Во дворе стоим вчетвером. Даниэль опьянел. Фотограф Йоханн, из Гамбурга, но с резиденцией в Париже, трезв и горд. Беловолосая Зильке из Мюнхена весела. Я едва стою на ногах, поэтому весьма разговорчив.
– Так ты говоришь, Зильке, что твои родители из Восточной Пруссии, – обращаюсь я к красавице-историку, которая двадцать лет назад могла бы сделать замечательную карьеру в порнографических фильмах.
Она улыбается. Даниэль терпеливо слушает. Йоханн злится, так как подозревает, что я хочу отбить его девушку. Он уже готов идти домой, однако Зильке нравится болтать со мной. Может быть, она впервые в жизни видит пьяного человека. Любопытство – неисправимый порок. Она бы мне и с пороками понравилась, потому что она замечательная. Замечательнее спутницы Теда. Самая замечательная из всех, здесь присутствующих. Я, хоть и пьян, не ошибаюсь, и мои глаза не лгут.
– Нам нужно встретиться, – говорю ей. – Завтра.
– Нет, завтра я не могу, – разочаровывает она меня. – Завтра ко мне приезжает брат.
– Брат?! – встревает недовольный Йоханн. – У тебя есть брат?! Почему я о нем не знаю?!
– Ты много чего не знаешь. Тебе и не нужно знать. Я тоже о тебе ничего не знаю. И знать не хочу. Послезавтра. Послезавтра мне позвони.

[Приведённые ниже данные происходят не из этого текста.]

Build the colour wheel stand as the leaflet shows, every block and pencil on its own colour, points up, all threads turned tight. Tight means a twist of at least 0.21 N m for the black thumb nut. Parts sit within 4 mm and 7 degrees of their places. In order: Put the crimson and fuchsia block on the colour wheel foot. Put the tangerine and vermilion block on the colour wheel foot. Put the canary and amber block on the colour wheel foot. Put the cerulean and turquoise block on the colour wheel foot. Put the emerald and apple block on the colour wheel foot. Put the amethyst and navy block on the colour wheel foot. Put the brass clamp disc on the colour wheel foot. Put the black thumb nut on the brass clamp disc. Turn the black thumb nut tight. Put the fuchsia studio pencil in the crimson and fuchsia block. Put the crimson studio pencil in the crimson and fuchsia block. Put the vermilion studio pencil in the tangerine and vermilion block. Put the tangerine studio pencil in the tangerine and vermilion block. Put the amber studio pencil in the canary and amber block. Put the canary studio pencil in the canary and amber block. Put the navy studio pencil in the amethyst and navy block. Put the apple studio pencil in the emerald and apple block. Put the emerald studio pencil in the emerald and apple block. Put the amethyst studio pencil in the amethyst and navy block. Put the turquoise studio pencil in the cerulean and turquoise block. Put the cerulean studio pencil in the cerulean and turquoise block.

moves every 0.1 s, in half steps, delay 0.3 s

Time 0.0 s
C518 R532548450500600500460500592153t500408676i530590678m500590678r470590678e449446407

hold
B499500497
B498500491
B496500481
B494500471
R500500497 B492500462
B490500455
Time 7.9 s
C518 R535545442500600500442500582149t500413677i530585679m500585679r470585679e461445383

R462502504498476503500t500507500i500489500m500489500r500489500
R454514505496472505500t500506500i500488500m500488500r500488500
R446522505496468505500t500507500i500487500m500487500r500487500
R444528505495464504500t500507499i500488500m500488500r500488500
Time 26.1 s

Она пишет свой номер телефона, адрес, а Йоханн, если бы можно было, меня сейчас убил бы. Он видит, что его жизнь рушится, – сам хвалился мне, что завтра после обеда уезжает в Африку: получил, видишь ли, заказ сделать несколько фотографий обезьян. Даниэль доволен. Он гордится, что у него такой активный друг. Чтобы к Йоханну вернулся дар речи, говорю ему:
– Ты тоже напиши свой номер телефона. Я тебе позвоню. Когда вернешься из Африки.
Он пишет. Зильке помирает со смеху. Становится серьезной.
– Иду, – говорит она. – Пока.
– Я тебя провожу, – пытается опередить события двухметровый Йоханн. – Нам по пути.
– Веселись. До послезавтра, – и подставляет мне щечку.
– Позвоню тебе завтра, – обещаю я, целуя четыре раза.
– Тебе она нравится? – спрашиваю Даниэля, когда разлученная пара оказывается за воротами студии Джима.
– Да вроде ничего, – как бы сомневаясь, отвечает тот.
– Я тебе ее оставлю, – обещаю я, с трудом выговаривая слова, и иду в туалет помыться: чувствую себя проделавшим большую и тяжелую работу.
Шатаюсь, однако мимо Джима прохожу, держась прямо, хоть и непривычно сосредоточившись. Вода из бачка в туалете меня чудесным образом возвращает к жизни. Чувствую, как снова обретаю силы. Вижу, что Нойхауз не собирается отпускать Сесиль. Открыватель нового направления в искусстве терзает ее, как послушную овечку.
– Я хотел бы с тобой поговорить, – обращается ко мне какой-то бородач. – Джим посоветовал. У меня есть идеи.
– Замечательно! – улыбаюсь я. – Можно налить вина и поговорить – если только удастся.
Идем с новым знакомым, словно два братишки, за вином. Бак уже пуст. Пуст и второй. Переворачиваю его. Полбокала бородачу. Переворачиваю первый – мне бокал. Какие-то американцы пытаются протиснуться мимо нас.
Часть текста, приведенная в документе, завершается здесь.